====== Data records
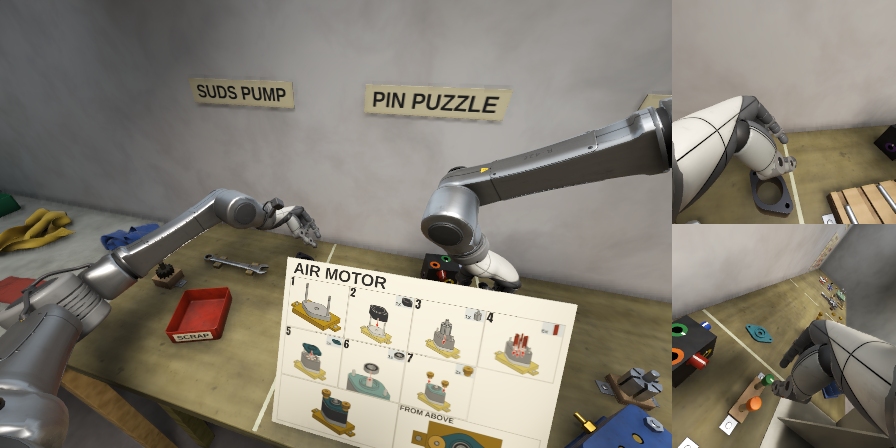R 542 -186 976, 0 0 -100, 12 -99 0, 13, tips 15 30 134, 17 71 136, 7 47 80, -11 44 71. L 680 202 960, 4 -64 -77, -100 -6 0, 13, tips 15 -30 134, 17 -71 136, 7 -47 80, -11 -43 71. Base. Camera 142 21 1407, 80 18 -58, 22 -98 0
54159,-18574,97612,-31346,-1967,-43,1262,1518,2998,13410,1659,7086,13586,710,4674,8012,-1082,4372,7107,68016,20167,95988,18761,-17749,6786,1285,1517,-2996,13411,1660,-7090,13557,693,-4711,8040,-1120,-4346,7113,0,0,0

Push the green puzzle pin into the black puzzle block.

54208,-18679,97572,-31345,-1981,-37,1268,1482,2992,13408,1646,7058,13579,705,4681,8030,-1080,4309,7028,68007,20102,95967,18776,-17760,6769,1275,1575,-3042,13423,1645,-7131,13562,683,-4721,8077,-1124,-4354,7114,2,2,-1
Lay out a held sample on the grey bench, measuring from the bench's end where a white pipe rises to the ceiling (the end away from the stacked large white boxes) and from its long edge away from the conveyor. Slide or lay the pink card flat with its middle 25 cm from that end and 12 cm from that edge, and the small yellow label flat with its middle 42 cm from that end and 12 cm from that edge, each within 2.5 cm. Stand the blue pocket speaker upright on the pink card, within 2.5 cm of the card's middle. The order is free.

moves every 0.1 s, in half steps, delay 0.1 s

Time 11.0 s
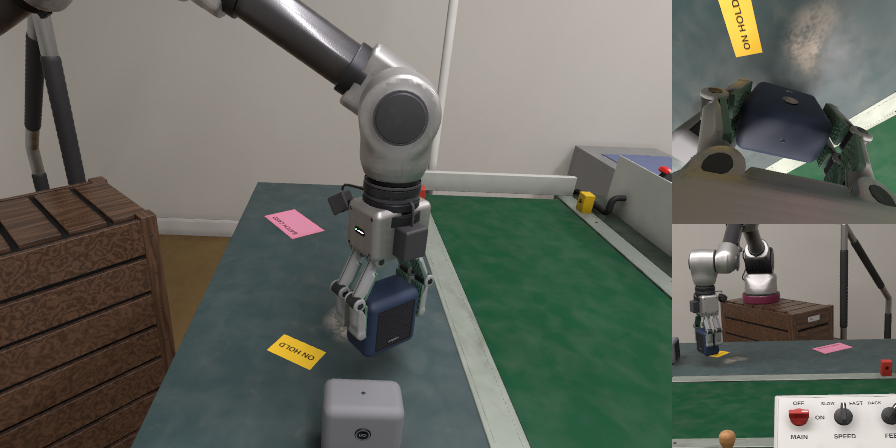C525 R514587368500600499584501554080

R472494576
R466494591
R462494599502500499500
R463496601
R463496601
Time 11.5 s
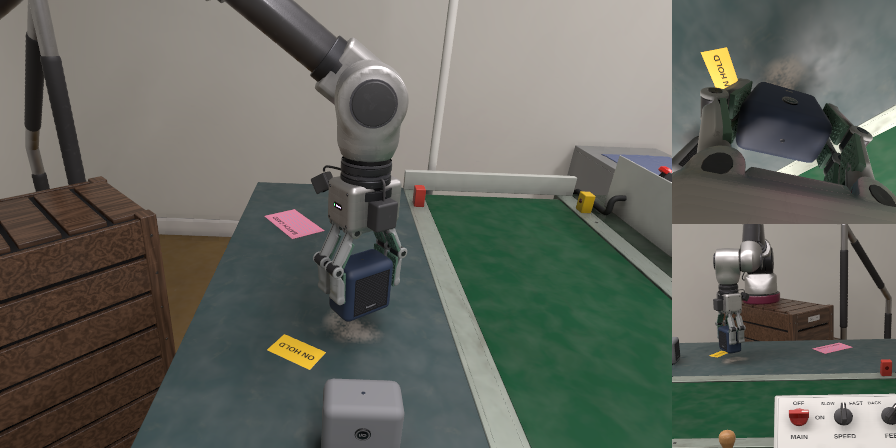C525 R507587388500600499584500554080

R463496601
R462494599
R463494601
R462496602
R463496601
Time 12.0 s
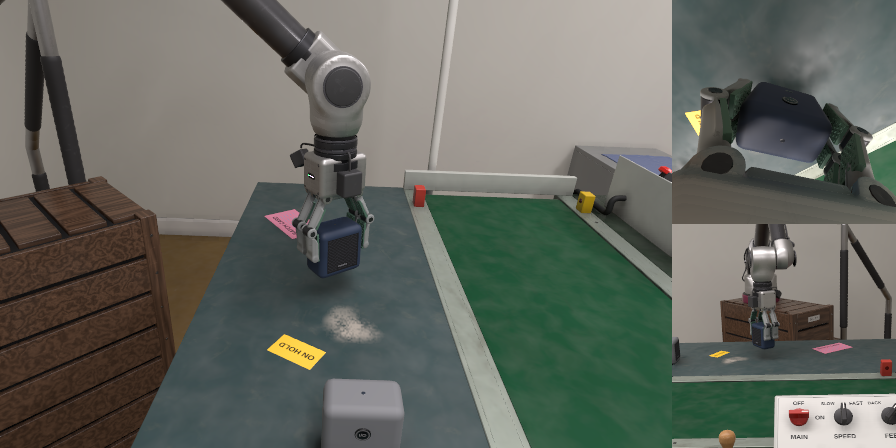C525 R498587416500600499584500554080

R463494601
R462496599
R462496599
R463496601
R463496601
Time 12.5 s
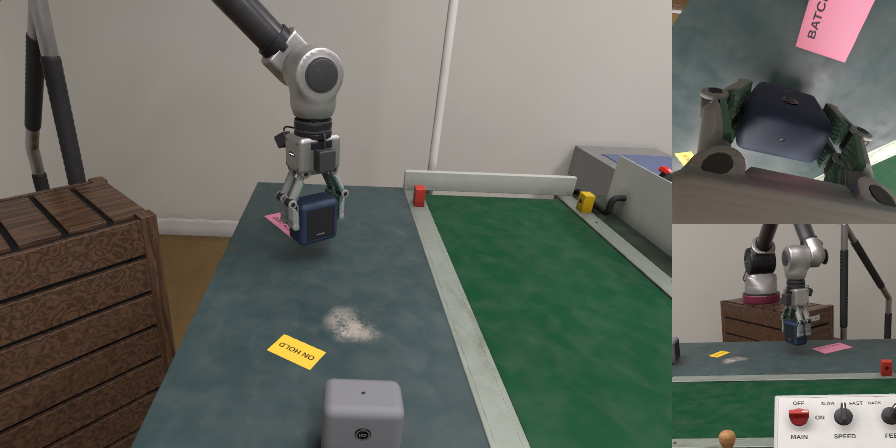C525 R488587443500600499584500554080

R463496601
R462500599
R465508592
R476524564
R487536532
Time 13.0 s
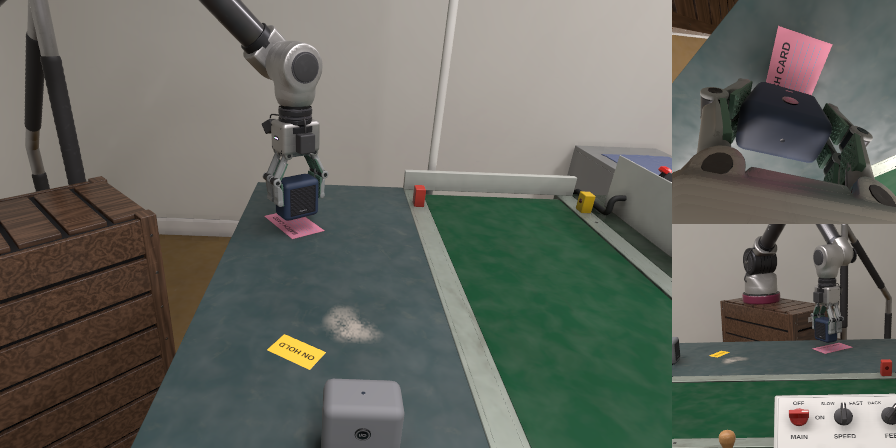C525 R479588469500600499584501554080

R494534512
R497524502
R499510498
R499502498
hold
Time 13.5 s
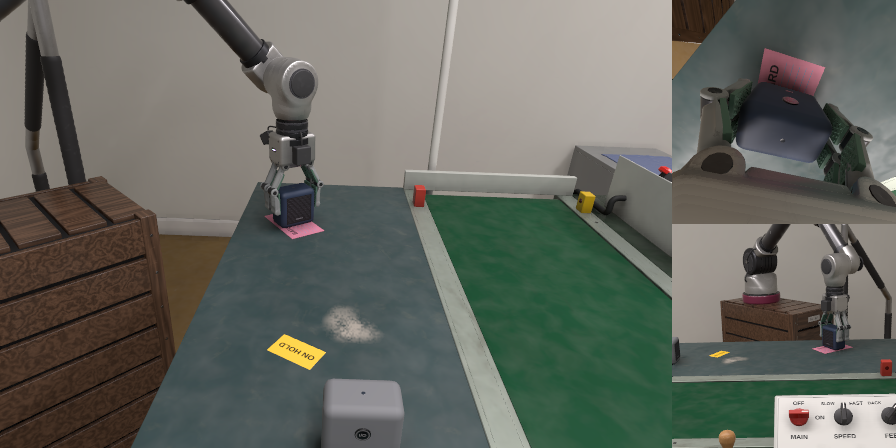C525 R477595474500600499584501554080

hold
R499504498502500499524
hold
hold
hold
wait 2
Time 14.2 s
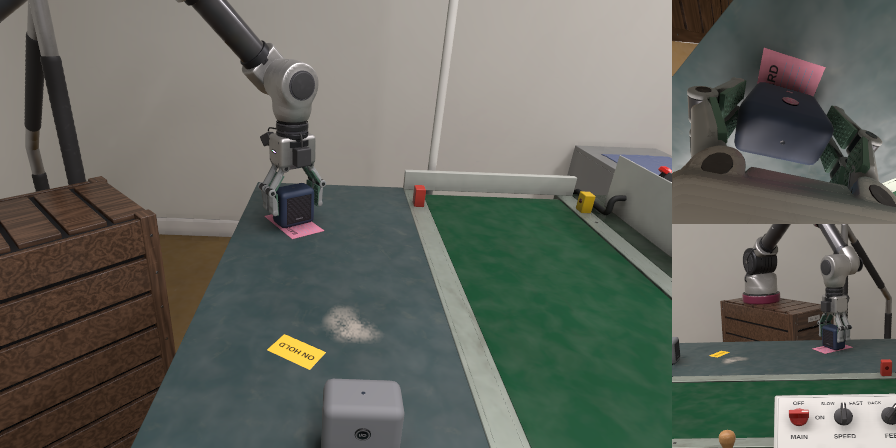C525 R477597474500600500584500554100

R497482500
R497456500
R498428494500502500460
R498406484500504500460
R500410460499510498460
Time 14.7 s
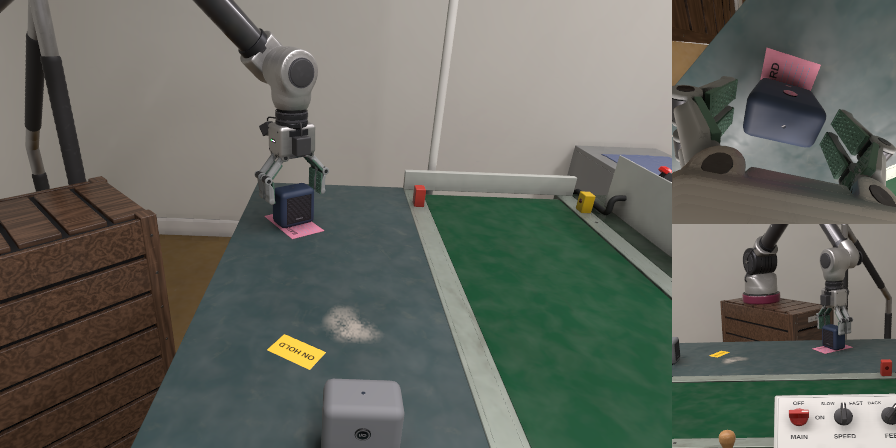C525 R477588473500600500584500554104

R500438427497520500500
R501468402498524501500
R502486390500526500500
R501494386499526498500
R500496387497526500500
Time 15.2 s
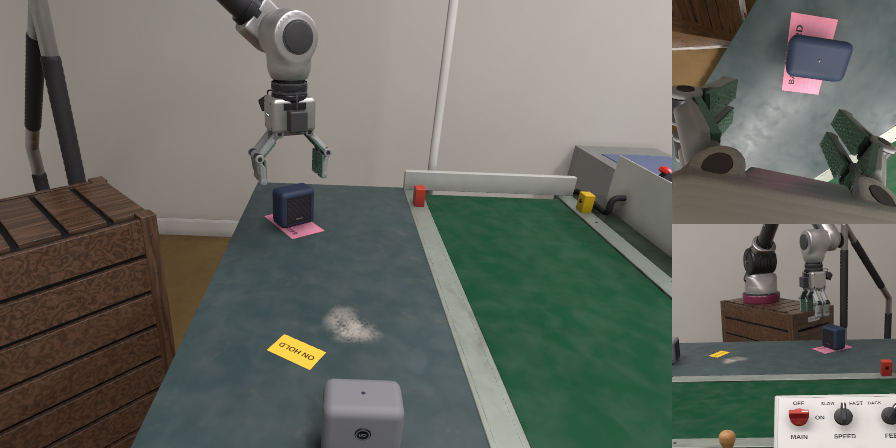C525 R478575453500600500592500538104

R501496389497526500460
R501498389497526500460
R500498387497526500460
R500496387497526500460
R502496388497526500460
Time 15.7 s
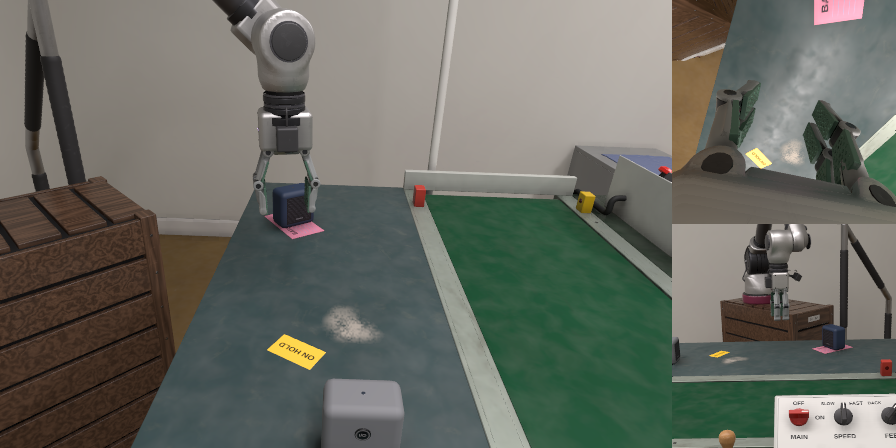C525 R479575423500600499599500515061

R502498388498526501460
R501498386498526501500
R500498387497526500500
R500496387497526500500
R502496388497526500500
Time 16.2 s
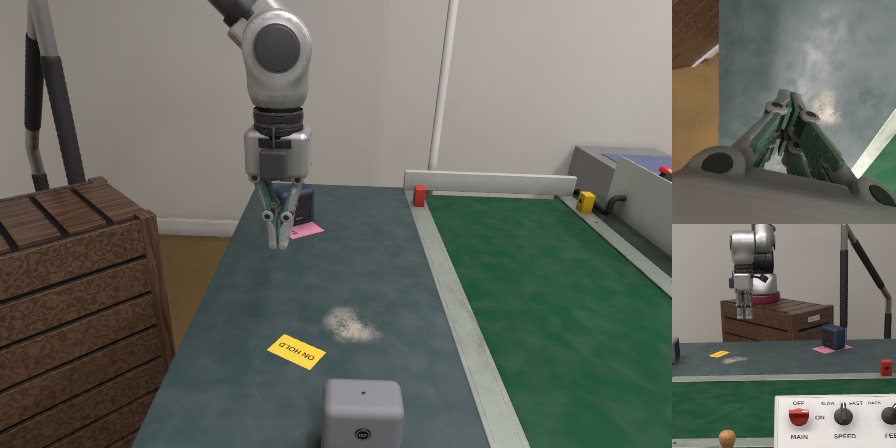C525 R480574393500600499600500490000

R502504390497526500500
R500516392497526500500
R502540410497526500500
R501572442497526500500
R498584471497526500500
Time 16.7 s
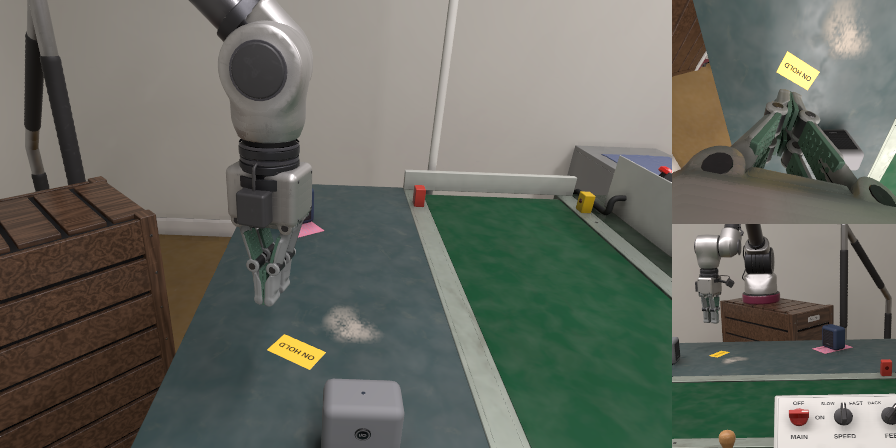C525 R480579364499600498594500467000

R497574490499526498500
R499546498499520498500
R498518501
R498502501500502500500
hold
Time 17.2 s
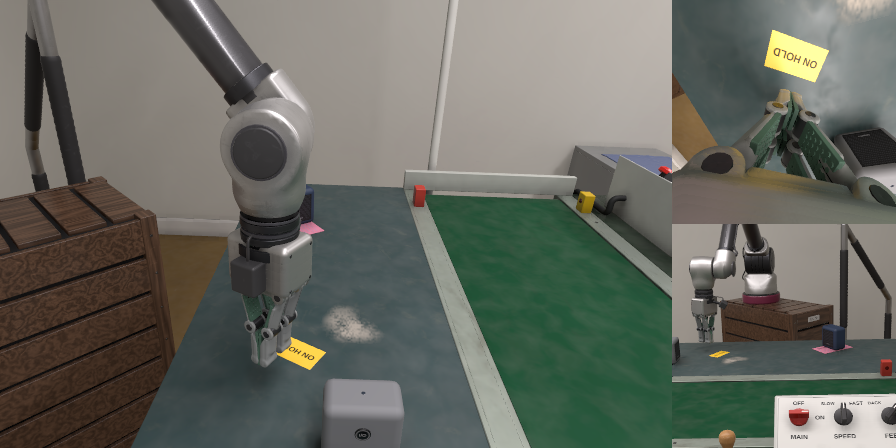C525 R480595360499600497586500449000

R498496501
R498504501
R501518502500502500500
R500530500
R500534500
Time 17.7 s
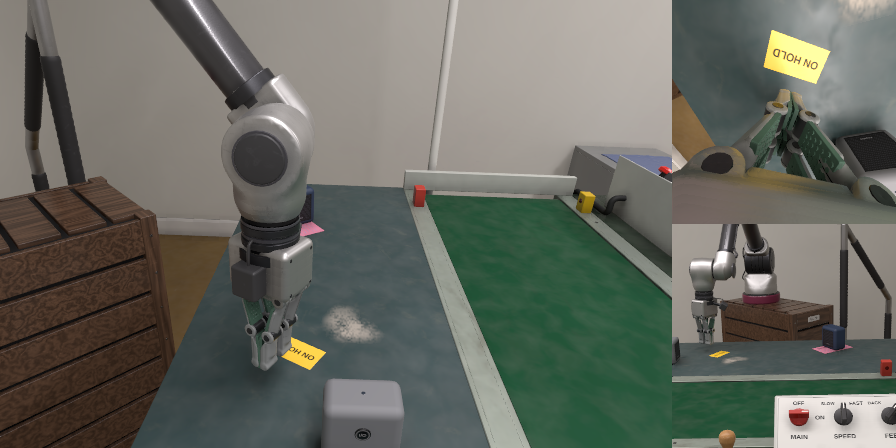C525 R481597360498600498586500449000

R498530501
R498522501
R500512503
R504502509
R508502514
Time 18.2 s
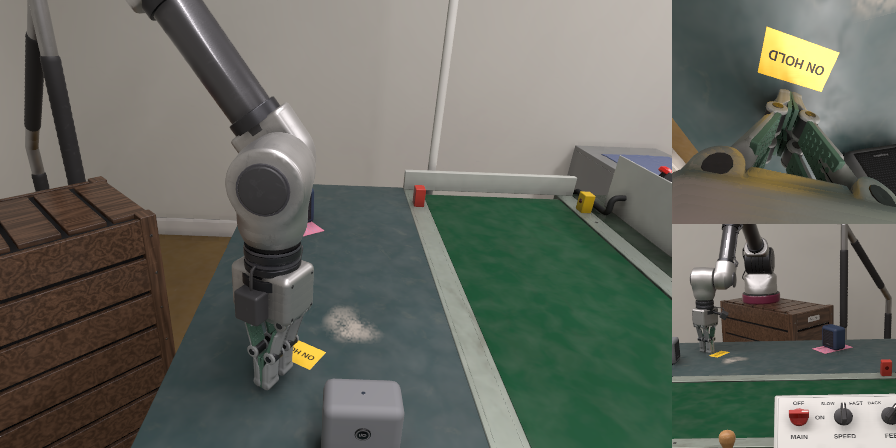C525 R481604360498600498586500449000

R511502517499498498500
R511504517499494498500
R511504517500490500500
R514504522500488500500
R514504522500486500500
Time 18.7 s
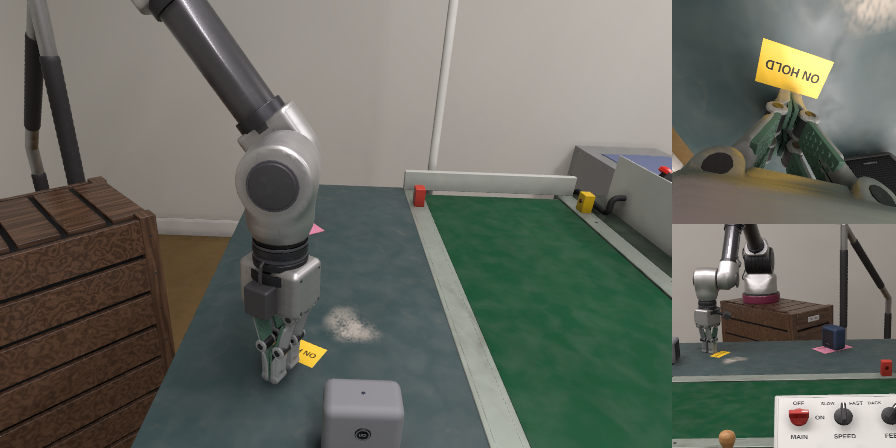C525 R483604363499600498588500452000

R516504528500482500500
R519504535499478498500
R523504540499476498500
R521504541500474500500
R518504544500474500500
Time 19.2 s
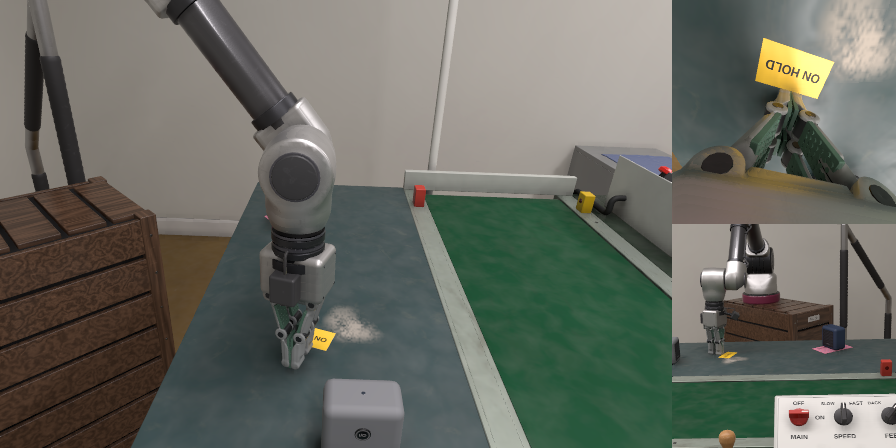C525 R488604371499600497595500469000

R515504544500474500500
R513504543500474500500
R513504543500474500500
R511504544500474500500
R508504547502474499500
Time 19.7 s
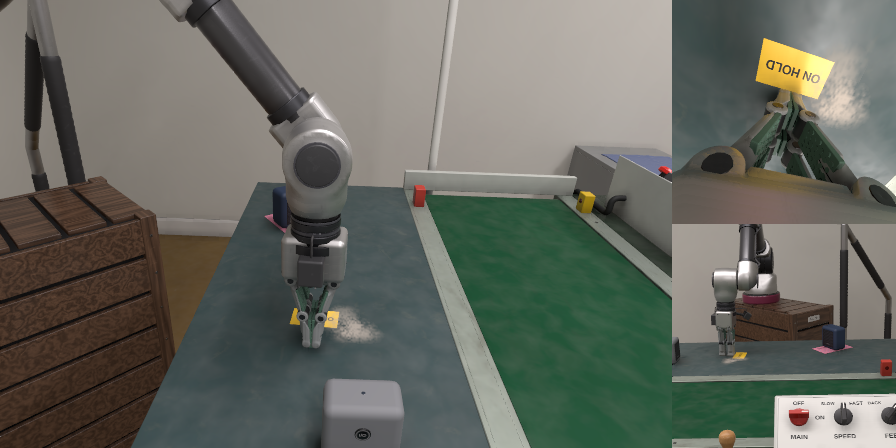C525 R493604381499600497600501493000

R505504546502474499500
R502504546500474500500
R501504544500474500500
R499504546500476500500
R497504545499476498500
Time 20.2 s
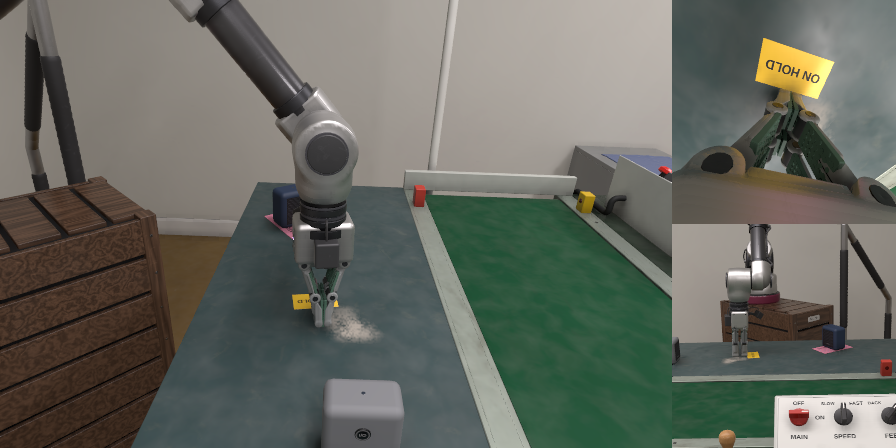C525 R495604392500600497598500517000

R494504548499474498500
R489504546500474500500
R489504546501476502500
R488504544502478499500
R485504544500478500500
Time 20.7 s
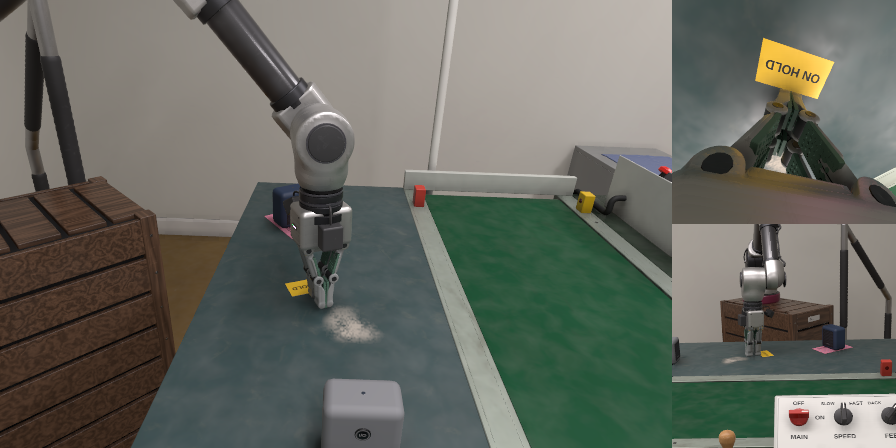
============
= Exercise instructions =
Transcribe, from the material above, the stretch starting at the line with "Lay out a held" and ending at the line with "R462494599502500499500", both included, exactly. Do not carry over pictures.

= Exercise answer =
Lay out a held sample on the grey bench, measuring from the bench's end where a white pipe rises to the ceiling (the end away from the stacked large white boxes) and from its long edge away from the conveyor. Slide or lay the pink card flat with its middle 25 cm from that end and 12 cm from that edge, and the small yellow label flat with its middle 42 cm from that end and 12 cm from that edge, each within 2.5 cm. Stand the blue pocket speaker upright on the pink card, within 2.5 cm of the card's middle. The order is free.

moves every 0.1 s, in half steps, delay 0.1 s

Time 11.0 s
C525 R514587368500600499584501554080

R472494576
R466494591
R462494599502500499500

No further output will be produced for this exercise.